Cuando se aplican esas recomendaciones, el paciente puede notar de una manera sencilla y sin empleo de fármacos una gran mejoría. Por eso, cada día más personas en el mundo se suman a llevar un estilo de vida saludable, ya que cuidar la salud con una adecuada alimentación y con la utilización de remedios caseros, está comprobado que hay mayores posibilidades de vivir durante más tiempo y con calidad.

Llevar una dieta sana, rica en frutas y vegetales, con la cantidad de proteínas adecuada, se refleja de inmediato en la salud, y ayuda a lograr el balance físico y espiritual deseado.

Curar el dolor de espalda

No hay nada peor que un dolor de espalda, y ello obedece a distintos factores. Uno de los más frecuentes es el que se presenta en su parte baja conocido como lumbalgia. Las causas están enfocadas en el dolor localizado en el nervio ciático, que puede ser tan fuerte hasta el punto de inhabilitar la acción del paciente. El lumbago puede ser producto de la espondilitis anquilosante, enfermedad crónica localizada en las articulaciones de la columna vertebral, donde se registra un dolor muy intenso en la región.

El estrés puede ser otra de las causas, que unida a la ansiedad se puede reflejar en el origen de las contracturas musculares de la región lumbar, registrándose en aquellos que llevan una vida sedentaria y que no hacen ejercicio, sumado a la mala alimentación.
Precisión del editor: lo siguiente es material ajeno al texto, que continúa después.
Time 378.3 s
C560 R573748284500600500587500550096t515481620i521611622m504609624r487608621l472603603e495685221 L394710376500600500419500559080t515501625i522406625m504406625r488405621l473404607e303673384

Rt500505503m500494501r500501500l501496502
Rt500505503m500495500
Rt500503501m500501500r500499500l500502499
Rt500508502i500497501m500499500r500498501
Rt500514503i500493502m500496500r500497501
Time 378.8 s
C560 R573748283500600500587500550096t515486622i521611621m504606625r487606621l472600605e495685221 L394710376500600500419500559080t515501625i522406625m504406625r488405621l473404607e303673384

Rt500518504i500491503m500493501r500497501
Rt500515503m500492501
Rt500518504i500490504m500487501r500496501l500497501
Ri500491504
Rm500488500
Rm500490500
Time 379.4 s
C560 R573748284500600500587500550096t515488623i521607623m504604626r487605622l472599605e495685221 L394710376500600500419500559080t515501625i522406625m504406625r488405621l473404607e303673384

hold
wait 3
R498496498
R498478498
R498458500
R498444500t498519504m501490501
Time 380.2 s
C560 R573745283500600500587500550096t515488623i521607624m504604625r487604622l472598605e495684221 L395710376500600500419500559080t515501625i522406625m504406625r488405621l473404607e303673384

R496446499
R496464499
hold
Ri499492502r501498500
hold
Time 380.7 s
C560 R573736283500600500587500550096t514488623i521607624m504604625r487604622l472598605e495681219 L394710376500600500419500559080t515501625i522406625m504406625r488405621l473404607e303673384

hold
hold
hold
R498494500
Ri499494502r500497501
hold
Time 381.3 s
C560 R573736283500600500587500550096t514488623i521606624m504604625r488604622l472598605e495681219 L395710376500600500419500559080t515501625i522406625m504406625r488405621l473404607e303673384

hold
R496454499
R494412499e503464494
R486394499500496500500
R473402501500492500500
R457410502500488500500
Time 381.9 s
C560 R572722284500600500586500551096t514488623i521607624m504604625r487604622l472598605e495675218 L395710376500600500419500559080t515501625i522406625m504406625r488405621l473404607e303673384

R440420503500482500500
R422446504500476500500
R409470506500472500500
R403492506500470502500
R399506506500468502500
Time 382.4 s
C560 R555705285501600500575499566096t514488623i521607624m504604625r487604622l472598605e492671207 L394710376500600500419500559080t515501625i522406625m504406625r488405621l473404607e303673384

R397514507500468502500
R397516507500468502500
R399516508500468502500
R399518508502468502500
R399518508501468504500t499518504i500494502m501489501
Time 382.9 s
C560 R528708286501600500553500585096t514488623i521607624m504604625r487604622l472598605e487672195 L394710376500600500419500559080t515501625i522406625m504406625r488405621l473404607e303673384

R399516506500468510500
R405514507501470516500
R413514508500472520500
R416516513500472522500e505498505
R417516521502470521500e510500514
El tratamiento del dolor dependerá del diagnóstico, donde el médico especialista al detectar el origen aplicará el tratamiento con ejercicios e incluso remedios naturales como los masajes con aceite de romero, que son muy efectivos.

Una vida plena sin ansiedad

Mens sana in corpore sano. Si se aplica este principio, cuando la ansiedad domina el cuerpo hay que buscar a psicólogos Bilbao ansiedad. Un buen psicólogo puede orientar con terapias basadas en el compromiso personal, porque nadie escarmienta en cabeza ajena.

A través de talleres y de la mano de personal especializado se logra canalizar la ansiedad, un problema de salud propio de la sociedad moderna. De hecho, la ansiedad es fruto del estrés en exceso, y las consecuencias son muy variadas. Lo principal es saber identificar el problema para orientarse hacia la solución. Es tal el impacto que se puede aprender a prevenir el estrés y la ansiedad para pensar con claridad y salir adelante, impidiendo ese bloqueo mental que casi siempre lo acompaña.

Mediante la psicoterapia, estos profesionales ayudan a lograr una vida feliz y productiva. También trabajan el coaching como parte del entrenamiento personal para conducir al individuo a lo que realmente quiere ser, cuyo objetivo es tener una vida plena.

Si se aplican todas estas estrategias se puede inferir que siempre hay que atender las señales que el cuerpo emite, porque el riesgo está latente. Atenderlo a tiempo propiciará una mejor calidad de vida, el camino perfecto a la felicidad y la plenitud.